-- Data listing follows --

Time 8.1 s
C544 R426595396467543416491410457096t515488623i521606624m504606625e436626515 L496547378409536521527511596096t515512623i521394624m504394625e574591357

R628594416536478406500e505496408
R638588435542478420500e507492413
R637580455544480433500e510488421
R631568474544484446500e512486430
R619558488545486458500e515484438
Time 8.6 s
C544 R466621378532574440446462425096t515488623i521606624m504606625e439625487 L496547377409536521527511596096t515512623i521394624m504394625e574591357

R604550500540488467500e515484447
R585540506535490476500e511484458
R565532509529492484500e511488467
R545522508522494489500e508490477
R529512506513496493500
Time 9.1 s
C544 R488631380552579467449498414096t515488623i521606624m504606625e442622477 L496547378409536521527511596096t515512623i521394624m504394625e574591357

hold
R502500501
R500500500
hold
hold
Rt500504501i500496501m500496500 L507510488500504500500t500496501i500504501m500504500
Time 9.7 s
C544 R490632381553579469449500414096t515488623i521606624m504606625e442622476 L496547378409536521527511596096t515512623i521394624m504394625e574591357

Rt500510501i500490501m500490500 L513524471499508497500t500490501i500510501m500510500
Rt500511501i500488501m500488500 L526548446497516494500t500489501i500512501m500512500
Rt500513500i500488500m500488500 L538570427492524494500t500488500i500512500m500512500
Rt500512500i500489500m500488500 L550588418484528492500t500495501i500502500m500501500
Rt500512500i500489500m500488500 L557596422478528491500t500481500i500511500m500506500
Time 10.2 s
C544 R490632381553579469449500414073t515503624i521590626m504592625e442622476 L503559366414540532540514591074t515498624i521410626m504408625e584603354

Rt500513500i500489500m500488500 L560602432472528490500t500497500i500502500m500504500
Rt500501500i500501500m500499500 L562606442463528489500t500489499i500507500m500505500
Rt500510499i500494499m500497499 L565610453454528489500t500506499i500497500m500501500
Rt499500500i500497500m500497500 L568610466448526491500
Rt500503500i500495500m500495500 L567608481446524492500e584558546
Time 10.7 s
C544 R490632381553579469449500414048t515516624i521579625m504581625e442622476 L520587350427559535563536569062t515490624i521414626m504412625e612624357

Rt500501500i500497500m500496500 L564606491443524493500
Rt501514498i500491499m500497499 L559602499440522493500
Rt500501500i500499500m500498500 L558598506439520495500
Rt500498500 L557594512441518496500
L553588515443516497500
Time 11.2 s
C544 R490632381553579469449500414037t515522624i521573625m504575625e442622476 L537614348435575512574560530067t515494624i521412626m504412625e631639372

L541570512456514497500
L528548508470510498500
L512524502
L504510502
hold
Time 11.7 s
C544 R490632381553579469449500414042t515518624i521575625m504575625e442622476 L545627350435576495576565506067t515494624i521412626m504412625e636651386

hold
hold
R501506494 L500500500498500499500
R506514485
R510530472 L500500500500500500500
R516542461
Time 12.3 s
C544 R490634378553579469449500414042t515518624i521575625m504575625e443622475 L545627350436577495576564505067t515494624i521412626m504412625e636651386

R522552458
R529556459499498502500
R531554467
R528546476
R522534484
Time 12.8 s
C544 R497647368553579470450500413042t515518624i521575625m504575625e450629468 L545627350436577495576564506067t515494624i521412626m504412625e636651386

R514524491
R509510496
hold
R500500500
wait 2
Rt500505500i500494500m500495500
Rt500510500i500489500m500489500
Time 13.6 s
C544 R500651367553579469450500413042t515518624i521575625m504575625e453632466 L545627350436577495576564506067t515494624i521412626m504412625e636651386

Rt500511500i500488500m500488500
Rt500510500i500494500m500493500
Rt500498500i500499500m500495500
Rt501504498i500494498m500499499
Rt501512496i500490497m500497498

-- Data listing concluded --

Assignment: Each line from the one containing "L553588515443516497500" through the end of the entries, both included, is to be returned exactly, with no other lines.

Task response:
L553588515443516497500
Time 11.2 s
C544 R490632381553579469449500414037t515522624i521573625m504575625e442622476 L537614348435575512574560530067t515494624i521412626m504412625e631639372

L541570512456514497500
L528548508470510498500
L512524502
L504510502
hold
Time 11.7 s
C544 R490632381553579469449500414042t515518624i521575625m504575625e442622476 L545627350435576495576565506067t515494624i521412626m504412625e636651386

hold
hold
R501506494 L500500500498500499500
R506514485
R510530472 L500500500500500500500
R516542461
Time 12.3 s
C544 R490634378553579469449500414042t515518624i521575625m504575625e443622475 L545627350436577495576564505067t515494624i521412626m504412625e636651386

R522552458
R529556459499498502500
R531554467
R528546476
R522534484
Time 12.8 s
C544 R497647368553579470450500413042t515518624i521575625m504575625e450629468 L545627350436577495576564506067t515494624i521412626m504412625e636651386

R514524491
R509510496
hold
R500500500
wait 2
Rt500505500i500494500m500495500
Rt500510500i500489500m500489500
Time 13.6 s
C544 R500651367553579469450500413042t515518624i521575625m504575625e453632466 L545627350436577495576564506067t515494624i521412626m504412625e636651386

Rt500511500i500488500m500488500
Rt500510500i500494500m500493500
Rt500498500i500499500m500495500
Rt501504498i500494498m500499499
Rt501512496i500490497m500497498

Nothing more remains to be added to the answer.